Chart of the day: How did women fare in the U.S. midterms?

Frederick Owens
November 8, 2018

This year's swing was, in large part, because of independent women, who voted for Democratic candidates for the House, 56 per cent to 39 per cent, as well as white women, who have started voting differently in recent years, according to CNN's exit poll data.

Among this new class, history was made in pairs: American voters elected the two first ever Latinas to represent Texas, the first Muslim American women in Congress, and the first Native American women in Congress. She and Hayes are the first black women elected to congress from New England. Others, like Massachusetts' Ayanna Pressley, were political veterans.

After upsetting longtime incumbent Democrat Joe Crowley in the district's June primary, Ocasio-Cortez defeated Republican Anthony Pappas, a St. John's University professor in the general election.

After Tuesday's elections, a record number of women will serve in Congress come January 2019. Women held 84 out of 435 House seats, a record Aljazeera reported.

For the first time in history, more than 100 women won races for Congress, and at least nine won governorship.

The first black woman elected to represent MA in Congress is Boston City Council member Ayanna Pressley, who faced no Republican on Tuesday.

Voters in Kansas chose Democrat Sharice Davids - she'll be the first Native American Congresswoman.

More news: Republican brothel owner who died last month, wins election in Nevada

Ilhan Omar of Minnesota and Rashida Tlaib from MI became the first two Muslim women to win election to Congress.

And several of the female candidates broke records of their own.

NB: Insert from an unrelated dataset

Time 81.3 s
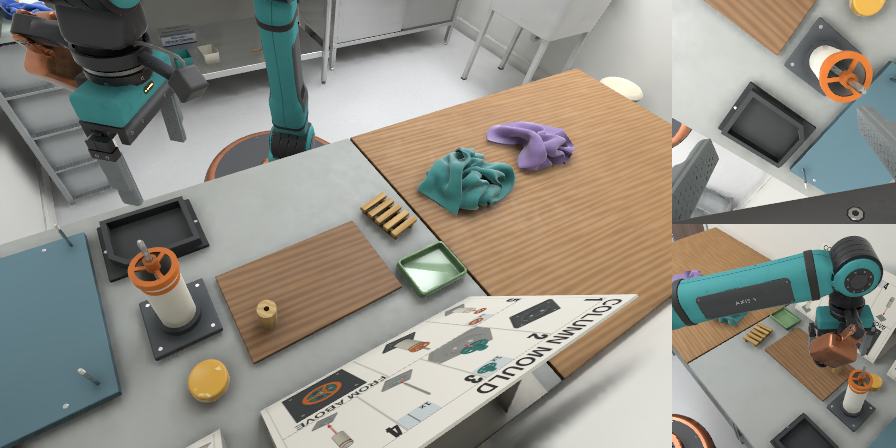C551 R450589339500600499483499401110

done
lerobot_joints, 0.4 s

In the House, 96 women have reportedly won or are projected to win their races. ME and South Dakota also elected their first female governors with Janet Mills and Kristi Noem, respectively. An overwhelming majority of Americans, almost 8 in 10, said it's important to elect more women to public office.

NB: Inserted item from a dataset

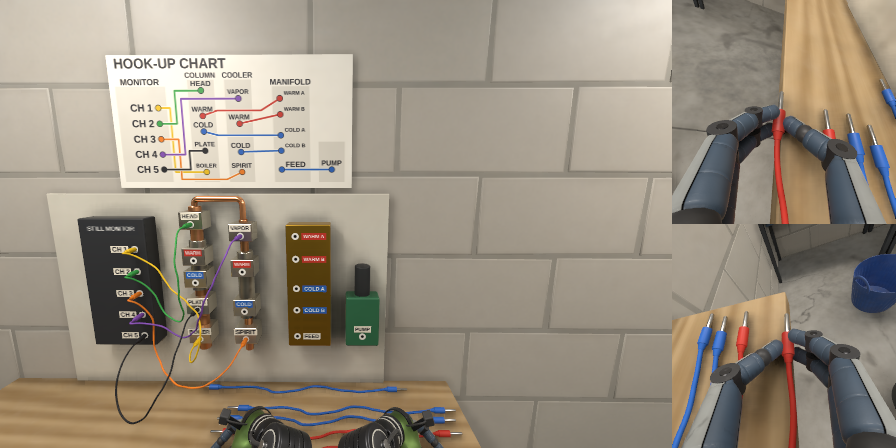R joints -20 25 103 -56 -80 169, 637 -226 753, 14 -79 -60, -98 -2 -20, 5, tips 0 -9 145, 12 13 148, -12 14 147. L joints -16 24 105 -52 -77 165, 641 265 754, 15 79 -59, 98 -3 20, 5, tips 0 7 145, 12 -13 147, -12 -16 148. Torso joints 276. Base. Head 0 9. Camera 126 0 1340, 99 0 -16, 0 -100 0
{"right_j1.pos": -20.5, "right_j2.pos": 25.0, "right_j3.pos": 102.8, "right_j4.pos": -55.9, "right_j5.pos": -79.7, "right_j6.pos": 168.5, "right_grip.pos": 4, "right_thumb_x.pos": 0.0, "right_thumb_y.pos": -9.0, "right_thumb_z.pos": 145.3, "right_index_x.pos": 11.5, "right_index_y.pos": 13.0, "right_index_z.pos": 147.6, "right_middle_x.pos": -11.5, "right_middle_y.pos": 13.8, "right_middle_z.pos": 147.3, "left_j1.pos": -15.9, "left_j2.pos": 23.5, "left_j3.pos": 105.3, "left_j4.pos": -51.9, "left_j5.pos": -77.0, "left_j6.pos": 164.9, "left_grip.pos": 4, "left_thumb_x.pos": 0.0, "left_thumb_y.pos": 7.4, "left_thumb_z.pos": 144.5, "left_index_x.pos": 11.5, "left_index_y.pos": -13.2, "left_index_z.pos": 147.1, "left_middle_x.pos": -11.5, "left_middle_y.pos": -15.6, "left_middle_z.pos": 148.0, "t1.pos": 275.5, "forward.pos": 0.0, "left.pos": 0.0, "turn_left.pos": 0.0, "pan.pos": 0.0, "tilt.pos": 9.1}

In a midterm election cycle heralded as the "Year of the Woman" because of the record number of female candidates for office and the surging #MeToo movement, women delivered a generally harsh verdict regarding Trump's first two years in office.

According to data compiled by The Associated Press, 237 women ran for the House as major-party candidates this year.

That's a big part of the story of 2018: many demographic groups swinging far more Democratic than they did in 2014, a wave year for Republicans.

In the days leading up to the election, Trump said his sharp focus on immigrant caravans moving north toward the U.S. -Mexico border, and the threats he contends they pose, would appeal to women.